Extreme event attribution
We examine extreme weather events to identify the proportion of economic losses that can be attributed to human-induced climate change.
We partner with international attribution scientists and economics of disaster scientists to study the cost of climate change.
Extreme event attribution defined
When extreme weather events occur, the question often arises whether the event is due to climate change. Extreme event attribution tries to answer this question.
Extreme event attribution is a relatively new field in climate science. It sits at the intersection of statistics, atmospheric physics, and geography. It aims to describe how much the probability of an event, like a drought or flood, depends on climate change.
The costs of climate change
Events like droughts, floods, and storms cause untold damage. The climate crisis is changing the frequency of these events, and they are becoming more damaging. But how can we quantify the role and impact of climate change in these events?
It is in fact possible to calculate the current economic costs attributable to climate change through extreme weather events. We do this by combining an economic assessment of damage from natural disasters with an atmospheric science assessment of the increased probability these events will occur.
Our research
One of our strands of research investigates the climate change cost of Hurricane Harvey—a Category 4 hurricane that struck Texas and the Caribbean in 2017, causing catastrophic flooding. In this project, we showed that these quantifications suggest that the mainstream economic estimates of the cost of climate change are most likely severely underestimated.

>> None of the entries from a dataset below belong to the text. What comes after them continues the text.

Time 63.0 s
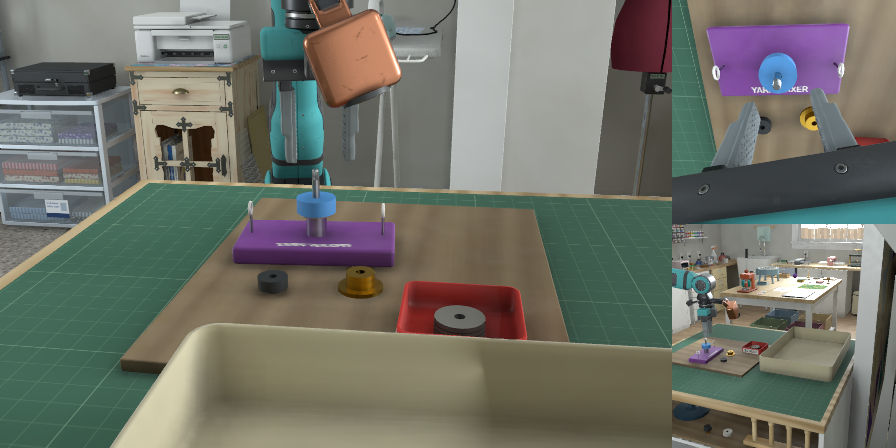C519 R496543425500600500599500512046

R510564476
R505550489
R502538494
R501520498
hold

In another strand of research, we calculated a measure of the degree to which human-induced climate change affected the chance of a number of extreme events in New Zealand between 2007 and 2017. We combined these assessments with existing estimates of economic costs associated with these events to examine what fraction of the costs of these extreme events can be attributed to human influence on the climate.
Assessing probability
To determine whether the probability of extremes has increased, we start by comparing different types of long-time series data (for example, observations and climate models).
The second step involves determining the probability of the extreme event in the recent climate in the “normal” period and its probability in the past when the concentration of greenhouse gases (GHGs) was much lower. We use n model-based approaches to simulate and compare weather and climate phenomena with and without human-caused changes in GHGs.

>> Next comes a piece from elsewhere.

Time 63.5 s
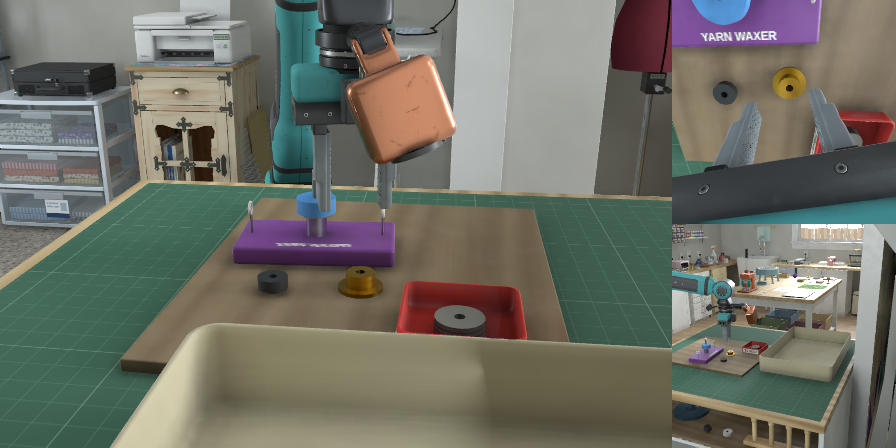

For determining the probabilities, we use observational data, fit a Generalised Extreme Value Distribution (or other statistical distributions), and determine confidence intervals. This allows us to determine whether there are significant changes or trends in the occurrence of these extreme events.
Even if climate change is detected, for causal attribution, we need a link with a factor that is clearly influenced by increasing GHGs. The most obvious climate variable is temperature. Using a statistical approach, we factor in global warming by allowing the fit to the distribution to be a function of the global mean surface temperature (GMST). If there is a clear relation between the climate index under study and the GMST—and thus with the increase of GHGs—the probability of the climate index under study will have changed over time.